What we like: Brisk’s experience with AI bias shows the potential impact and the solution. By recalibrating data sources, Click Intelligence could recalibrate its marketing strategy based on reliable data.
11. Stay competitive.
The world of AI is developing fast. Chris Stott, Director at Seven Marketing, recommends staying ahead of AI developments.
He says, “Staying ahead of the competition is paramount. It’s essential for us to consistently deliver exceptional value. This means rigorously testing all AI software to keep us on the cutting edge and guarantee that we provide top-tier results to our clients.”
What we like: Incorporating AI into your systems can be exciting and empowering. Testing AI from a place of experimentation is a great way to explore AI capabilities with your team. You’ll soon get a feel for what supports you and what you can live without.
12. Overcome data integrity and change management.
Jessica Shee, Senior Tech Editor and Marketing Content Manager at iBoysoft, shares the importance of overcoming data integrity and change management.
She says, “Change management and data integrity are two significant obstacles to implementing AI in marketing. For accurate AI-driven insights and decision-making, it is essential to ensure high-quality, pure data.
Misaligned data can cause inaccurate forecasts and ineffective marketing campaigns. Invest in data cleansing, validation, and data integration tools to address this issue.
Change management is an additional obstacle. Integrating AI can disrupt existing workflows and require team members to acquire new skills. Transparent communication about the benefits of AI and training team members to cultivate acceptance and proficiency are necessary for a smooth implementation.

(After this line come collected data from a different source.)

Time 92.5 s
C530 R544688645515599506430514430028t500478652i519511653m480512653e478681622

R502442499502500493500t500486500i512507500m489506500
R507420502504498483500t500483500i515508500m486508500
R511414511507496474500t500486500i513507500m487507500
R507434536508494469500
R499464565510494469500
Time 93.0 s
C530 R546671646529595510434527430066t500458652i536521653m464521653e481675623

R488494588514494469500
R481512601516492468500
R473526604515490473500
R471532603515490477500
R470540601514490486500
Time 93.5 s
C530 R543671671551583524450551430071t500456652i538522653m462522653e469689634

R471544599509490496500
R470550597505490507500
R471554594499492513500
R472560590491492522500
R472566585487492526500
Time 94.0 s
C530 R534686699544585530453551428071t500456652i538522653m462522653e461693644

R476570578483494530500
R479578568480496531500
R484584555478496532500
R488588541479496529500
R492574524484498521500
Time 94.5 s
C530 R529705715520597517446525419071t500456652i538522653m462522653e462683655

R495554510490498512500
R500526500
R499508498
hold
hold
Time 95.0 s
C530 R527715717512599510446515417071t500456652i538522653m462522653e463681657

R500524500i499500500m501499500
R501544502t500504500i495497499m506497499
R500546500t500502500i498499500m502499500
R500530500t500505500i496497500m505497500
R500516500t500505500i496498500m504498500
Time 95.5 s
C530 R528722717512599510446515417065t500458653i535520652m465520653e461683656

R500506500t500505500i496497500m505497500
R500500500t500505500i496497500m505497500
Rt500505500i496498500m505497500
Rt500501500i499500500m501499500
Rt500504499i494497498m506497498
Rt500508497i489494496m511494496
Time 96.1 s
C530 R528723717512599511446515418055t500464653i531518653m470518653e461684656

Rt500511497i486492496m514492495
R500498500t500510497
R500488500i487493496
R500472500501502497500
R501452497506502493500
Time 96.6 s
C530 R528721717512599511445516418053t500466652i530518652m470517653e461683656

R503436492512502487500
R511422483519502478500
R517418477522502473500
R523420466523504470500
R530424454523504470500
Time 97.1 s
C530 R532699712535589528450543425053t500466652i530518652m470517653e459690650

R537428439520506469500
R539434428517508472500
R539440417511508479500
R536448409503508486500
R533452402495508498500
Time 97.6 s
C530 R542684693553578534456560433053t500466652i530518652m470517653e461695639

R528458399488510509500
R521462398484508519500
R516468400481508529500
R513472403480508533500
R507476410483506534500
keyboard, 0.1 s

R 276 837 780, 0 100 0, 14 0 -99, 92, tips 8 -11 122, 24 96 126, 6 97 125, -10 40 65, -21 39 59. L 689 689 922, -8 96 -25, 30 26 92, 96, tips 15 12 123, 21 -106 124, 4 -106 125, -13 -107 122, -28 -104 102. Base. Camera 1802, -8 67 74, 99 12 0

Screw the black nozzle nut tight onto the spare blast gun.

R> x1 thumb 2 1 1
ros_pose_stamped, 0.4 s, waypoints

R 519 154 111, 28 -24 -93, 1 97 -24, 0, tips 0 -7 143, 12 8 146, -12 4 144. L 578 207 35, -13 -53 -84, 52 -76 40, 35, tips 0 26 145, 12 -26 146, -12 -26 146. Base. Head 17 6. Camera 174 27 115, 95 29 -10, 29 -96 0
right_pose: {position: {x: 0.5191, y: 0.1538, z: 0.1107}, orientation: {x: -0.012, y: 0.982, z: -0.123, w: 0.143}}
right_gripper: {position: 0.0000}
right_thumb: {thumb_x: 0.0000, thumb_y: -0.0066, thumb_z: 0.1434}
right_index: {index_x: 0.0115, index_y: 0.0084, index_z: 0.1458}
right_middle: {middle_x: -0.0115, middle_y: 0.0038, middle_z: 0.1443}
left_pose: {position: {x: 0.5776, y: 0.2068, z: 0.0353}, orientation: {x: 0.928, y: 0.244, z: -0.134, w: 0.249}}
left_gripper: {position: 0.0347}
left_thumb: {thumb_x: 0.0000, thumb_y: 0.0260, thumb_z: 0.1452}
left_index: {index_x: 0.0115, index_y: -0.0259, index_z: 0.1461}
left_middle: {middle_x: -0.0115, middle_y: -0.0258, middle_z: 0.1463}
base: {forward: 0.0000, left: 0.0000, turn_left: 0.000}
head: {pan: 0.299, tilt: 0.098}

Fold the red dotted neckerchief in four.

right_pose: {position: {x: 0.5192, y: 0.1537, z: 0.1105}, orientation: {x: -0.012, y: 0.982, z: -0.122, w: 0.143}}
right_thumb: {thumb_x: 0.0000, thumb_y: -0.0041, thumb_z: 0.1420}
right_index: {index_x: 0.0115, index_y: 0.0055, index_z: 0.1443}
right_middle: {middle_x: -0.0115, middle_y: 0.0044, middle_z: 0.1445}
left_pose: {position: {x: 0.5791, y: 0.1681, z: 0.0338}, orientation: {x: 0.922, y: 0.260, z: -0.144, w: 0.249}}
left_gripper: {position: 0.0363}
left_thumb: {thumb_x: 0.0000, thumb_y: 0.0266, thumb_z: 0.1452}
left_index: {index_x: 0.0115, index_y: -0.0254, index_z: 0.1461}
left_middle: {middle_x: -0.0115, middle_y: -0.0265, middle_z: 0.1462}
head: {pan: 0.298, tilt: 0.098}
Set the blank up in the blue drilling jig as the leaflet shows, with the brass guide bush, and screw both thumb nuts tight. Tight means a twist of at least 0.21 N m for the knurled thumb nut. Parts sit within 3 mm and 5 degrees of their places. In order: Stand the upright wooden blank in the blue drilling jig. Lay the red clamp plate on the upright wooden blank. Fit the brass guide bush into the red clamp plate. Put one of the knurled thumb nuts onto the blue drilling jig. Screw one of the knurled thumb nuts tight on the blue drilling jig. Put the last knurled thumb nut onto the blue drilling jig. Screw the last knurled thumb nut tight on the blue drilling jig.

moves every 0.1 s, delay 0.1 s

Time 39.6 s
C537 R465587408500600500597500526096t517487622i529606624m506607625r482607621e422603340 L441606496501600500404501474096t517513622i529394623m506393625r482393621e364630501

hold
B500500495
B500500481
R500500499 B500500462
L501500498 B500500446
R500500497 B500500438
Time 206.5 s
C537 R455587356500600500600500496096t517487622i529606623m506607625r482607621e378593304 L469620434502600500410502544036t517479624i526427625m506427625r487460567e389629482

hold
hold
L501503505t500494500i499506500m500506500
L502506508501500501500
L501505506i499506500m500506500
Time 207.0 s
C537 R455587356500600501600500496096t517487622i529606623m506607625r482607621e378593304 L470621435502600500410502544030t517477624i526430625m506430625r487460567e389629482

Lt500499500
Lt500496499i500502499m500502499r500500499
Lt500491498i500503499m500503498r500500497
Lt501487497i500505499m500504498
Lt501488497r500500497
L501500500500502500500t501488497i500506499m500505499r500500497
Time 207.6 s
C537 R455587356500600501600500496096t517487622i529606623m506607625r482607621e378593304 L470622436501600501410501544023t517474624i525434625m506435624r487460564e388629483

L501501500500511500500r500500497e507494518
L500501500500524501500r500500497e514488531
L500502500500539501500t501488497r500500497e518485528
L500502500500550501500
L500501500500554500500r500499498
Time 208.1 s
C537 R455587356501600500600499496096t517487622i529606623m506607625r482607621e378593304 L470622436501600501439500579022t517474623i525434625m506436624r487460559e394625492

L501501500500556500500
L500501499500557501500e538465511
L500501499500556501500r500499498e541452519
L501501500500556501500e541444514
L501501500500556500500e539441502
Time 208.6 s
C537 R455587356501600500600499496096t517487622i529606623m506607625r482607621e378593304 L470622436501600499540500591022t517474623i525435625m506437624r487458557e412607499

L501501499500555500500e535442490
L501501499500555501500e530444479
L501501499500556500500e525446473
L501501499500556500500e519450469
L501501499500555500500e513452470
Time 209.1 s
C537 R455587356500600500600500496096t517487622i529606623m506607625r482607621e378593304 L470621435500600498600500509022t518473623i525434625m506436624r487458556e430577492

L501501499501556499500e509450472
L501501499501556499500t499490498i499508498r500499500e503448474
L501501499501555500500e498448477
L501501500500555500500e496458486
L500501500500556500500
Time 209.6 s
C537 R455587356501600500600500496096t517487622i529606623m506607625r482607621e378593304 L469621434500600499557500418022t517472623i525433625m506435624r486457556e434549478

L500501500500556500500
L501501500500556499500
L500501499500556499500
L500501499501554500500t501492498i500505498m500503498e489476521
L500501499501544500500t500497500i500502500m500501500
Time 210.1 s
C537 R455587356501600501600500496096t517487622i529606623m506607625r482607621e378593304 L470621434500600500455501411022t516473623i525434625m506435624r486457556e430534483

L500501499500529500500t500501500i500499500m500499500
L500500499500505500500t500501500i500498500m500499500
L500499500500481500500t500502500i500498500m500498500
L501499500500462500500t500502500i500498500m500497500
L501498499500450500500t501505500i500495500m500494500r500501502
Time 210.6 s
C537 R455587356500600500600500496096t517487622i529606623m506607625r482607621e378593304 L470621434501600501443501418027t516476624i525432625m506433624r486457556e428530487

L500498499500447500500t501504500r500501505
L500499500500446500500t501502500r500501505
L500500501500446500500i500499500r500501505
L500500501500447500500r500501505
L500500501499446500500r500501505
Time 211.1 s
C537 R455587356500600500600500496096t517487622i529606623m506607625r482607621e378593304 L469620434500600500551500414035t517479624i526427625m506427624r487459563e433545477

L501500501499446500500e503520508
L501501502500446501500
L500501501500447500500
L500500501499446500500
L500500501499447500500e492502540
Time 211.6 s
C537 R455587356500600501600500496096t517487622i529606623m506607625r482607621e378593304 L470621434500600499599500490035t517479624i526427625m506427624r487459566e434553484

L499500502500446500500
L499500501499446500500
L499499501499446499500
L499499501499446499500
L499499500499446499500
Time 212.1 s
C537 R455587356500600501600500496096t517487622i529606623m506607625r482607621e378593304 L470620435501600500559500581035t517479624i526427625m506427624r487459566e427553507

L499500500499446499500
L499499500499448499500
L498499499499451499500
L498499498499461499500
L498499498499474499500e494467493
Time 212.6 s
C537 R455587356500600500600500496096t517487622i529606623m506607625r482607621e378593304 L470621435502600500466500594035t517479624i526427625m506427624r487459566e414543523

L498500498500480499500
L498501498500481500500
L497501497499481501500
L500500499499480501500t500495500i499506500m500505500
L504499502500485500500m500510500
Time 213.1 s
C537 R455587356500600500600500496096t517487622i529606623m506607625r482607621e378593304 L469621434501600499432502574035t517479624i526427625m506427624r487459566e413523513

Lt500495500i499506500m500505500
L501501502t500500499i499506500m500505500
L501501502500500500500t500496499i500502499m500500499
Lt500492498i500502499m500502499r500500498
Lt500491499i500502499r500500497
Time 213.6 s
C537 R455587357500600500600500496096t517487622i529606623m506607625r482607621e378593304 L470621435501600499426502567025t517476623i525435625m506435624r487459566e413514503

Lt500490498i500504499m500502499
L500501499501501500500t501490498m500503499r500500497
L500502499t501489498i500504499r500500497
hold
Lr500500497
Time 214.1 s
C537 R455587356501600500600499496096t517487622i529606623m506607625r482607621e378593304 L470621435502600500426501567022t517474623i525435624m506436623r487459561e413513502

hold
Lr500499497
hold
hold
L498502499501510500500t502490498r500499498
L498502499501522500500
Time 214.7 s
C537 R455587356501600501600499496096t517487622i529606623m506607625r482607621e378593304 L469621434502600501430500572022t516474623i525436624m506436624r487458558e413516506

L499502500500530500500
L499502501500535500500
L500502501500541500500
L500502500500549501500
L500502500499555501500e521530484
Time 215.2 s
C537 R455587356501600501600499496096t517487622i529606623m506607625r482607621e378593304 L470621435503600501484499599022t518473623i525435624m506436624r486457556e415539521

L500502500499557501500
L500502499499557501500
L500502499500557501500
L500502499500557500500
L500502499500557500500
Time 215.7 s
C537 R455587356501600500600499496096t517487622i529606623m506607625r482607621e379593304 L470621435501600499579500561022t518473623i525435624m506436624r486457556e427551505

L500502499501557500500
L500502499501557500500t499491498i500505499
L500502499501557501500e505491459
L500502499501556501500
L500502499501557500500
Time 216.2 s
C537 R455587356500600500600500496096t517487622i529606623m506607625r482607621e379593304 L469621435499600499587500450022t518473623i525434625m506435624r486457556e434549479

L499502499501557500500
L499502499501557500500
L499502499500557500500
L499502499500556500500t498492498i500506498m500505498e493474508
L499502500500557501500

Working with AI experts, integrating teams in decision-making, and starting with trial projects can help integrate AI while resolving difficulties. A systematic strategy, continual training, and clear communication ensure a smoother transition and optimize AI marketing benefits.”
What we like: Shee recognizes that you don’t have to do everything alone. You can bring in experts and start with trial projects to help support your team through AI implementation challenges.
What’s stopping you from implementing AI?
Consider this: 70% of marketers consider it easy or somewhat easy to measure the success of marketing automation, so give it a go.
In the worst case, you‘ve run an experiment (and isn’t that what marketing is all about?), and in the best case, you’ve got the data to support the success of your AI endeavors. Getting buy-in from your team or stakeholders will be easier when they know AI drives marketing objectives.
Plus, with the top tips from marketing leaders, you’ll start with the best possible insights to make AI and marketing an absolute success.